Султан возлежал на высоком ложе, устроенном под вязом. На плоском, бледном его лице был чуть заметен румянец. Султан не выпил ничего, ел мало, говорил и того меньше, дав волю веселью идти свободно. Время от времени, закрыв глаза, уходил в себя, и тогда перед его мысленным взором снова представали газель и детеныш, что выскочили из кустов. Он подстегнул коня, пустился на них вскачь: газель-мать, будто и не боясь всадника, завертелась вокруг молоденького своего чада. Серенький, с маленькими ножками и огромными глазами детеныш засеменил довольно быстро и побежал, сначала опередив мать. Взрослая не помчалась от всадника сразу, но когда он приблизился — ее как ветром унесло.
В душе султана, осиянной неведомым чувством милосердия, и в его тощем теле проснулась вдруг необычайная сила. Она гнала его вперед, и он настиг молоденькую газель: будто ловчий сокол, вцепился в легконогое животное и поднял его к себе на седло. И в тот же миг мать, что умчалась так далеко вперед, что, конечно, ее бы он не словил, сразу остановилась, немного постояла, будто раздумывая, и робко двинулась к нему… О благословенная судьба! Все получилось и с ним точно так, как с достопочтенным отцом. Вот оно — доброе знамение.

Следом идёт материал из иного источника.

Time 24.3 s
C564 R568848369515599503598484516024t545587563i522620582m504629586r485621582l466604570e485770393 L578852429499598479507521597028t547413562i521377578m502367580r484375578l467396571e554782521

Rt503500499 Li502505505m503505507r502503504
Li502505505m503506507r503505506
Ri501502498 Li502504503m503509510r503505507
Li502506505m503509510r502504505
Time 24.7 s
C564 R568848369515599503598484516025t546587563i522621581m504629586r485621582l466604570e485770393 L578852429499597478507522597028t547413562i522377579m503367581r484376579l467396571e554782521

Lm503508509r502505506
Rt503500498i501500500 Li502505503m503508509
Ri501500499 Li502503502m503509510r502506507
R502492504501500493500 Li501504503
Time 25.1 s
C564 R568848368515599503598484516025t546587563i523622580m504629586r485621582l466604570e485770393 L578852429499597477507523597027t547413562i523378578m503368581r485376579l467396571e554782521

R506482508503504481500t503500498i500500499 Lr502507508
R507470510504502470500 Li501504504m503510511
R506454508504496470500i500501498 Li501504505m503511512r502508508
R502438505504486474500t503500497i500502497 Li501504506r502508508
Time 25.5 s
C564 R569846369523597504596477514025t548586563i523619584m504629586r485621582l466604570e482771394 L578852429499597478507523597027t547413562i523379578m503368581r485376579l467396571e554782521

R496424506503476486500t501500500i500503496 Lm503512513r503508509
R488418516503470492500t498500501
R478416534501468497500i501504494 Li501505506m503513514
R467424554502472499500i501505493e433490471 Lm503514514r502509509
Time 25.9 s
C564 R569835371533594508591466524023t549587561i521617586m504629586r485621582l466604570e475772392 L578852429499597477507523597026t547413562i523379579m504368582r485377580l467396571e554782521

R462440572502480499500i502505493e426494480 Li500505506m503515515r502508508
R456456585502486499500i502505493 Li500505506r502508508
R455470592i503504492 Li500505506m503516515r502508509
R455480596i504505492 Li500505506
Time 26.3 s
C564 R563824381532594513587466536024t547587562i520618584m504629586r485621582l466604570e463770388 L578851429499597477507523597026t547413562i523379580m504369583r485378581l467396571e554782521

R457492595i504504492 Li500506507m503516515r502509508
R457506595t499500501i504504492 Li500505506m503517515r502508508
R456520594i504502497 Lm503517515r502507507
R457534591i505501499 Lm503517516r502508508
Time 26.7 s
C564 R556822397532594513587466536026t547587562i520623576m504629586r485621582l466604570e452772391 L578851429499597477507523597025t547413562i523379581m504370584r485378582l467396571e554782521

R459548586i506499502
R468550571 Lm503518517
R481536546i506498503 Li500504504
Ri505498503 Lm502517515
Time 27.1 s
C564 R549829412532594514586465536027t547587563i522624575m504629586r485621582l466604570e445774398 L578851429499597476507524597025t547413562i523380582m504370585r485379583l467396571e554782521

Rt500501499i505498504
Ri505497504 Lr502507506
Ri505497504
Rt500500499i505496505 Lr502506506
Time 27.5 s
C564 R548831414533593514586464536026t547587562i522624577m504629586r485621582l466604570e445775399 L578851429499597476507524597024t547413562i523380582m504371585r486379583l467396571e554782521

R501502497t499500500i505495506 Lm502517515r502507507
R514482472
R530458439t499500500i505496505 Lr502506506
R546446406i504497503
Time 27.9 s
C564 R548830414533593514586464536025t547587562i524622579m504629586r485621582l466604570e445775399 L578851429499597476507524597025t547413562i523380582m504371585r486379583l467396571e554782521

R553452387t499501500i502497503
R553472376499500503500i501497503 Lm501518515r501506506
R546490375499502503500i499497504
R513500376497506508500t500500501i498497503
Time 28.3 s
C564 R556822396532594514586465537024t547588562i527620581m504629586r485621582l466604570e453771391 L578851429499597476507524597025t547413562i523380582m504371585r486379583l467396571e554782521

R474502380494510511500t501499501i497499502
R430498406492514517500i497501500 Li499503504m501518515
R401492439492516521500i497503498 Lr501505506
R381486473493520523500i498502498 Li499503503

И султан, волнуясь, опустил на землю дрожмя дрожавшего детеныша. И, как только опустил, тут же в душе вспыхнул этот ясный свет, тут же охватило его какое-то загадочно-светлое, истинно нездешнее настроение. И радость за себя тут была, и благодарность кому-то за что-то хорошее, и уверенность, что с ним будет все хорошо. Боль в правом боку отпустила. Мир открылся в благожелательной красоте своей, а он сам… он словно заново родился. Это широкое зеленое иоле, окруженное горами, показалось просторней, воздух — свежее, запах арчи ароматней, чем раньше. Снежные вершины выросли, выросли до самого неба. И люди султана — один лучше другого, один добрее другого.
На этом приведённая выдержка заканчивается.